Risk-Adjusted Performance

Very Weak

 
Weak
 
Strong
Over the last 90 days Amalgamated Bank has generated negative risk-adjusted returns adding no value to investors with long positions. Despite latest weak performance, the Stock's basic indicators remain persistent and the latest mess on Wall Street may also be a sign of long-standing gains for the company institutional investors.

Regions Financial and Amalgamated Bank Volatility Contrast

   Predicted Return Density   
       Returns  

Pair Trading with Regions Financial and Amalgamated Bank

The main advantage of trading using opposite Regions Financial and Amalgamated Bank positions is that it hedges away some unsystematic risk. Because of two separate transactions, even if Regions Financial position performs unexpectedly, Amalgamated Bank can make up some of the losses.

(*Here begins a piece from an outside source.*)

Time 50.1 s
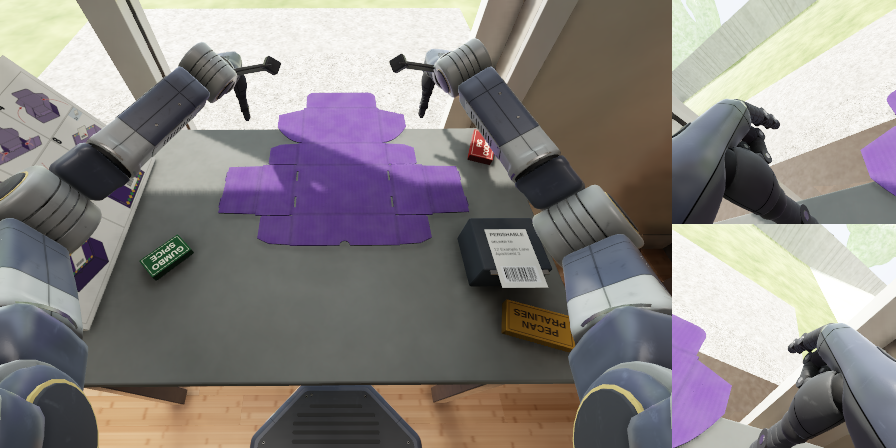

Pair trading also minimizes risk from directional movements in the market. For example, if an entire industry or sector drops because of unexpected headlines, the short position in Amalgamated Bank will offset losses from the drop in Amalgamated Bank's long position.
The idea behind Regions Financial and Amalgamated Bank pairs trading is to make the combined position market-neutral, meaning the overall market's direction will not affect its win or loss (or potential downside or upside). This can be achieved by designing a pairs trade with two highly correlated stocks or equities that operate in a similar space or sector, making it possible to obtain profits through simple and relatively low-risk investment.
Check out your portfolio center.
Note that this page's information should be used as a complementary analysis to find the right mix of equity instruments to add to your existing portfolios or create a brand new portfolio. You can also try the Portfolio Center module to all portfolio management and optimization tools to improve performance of your portfolios.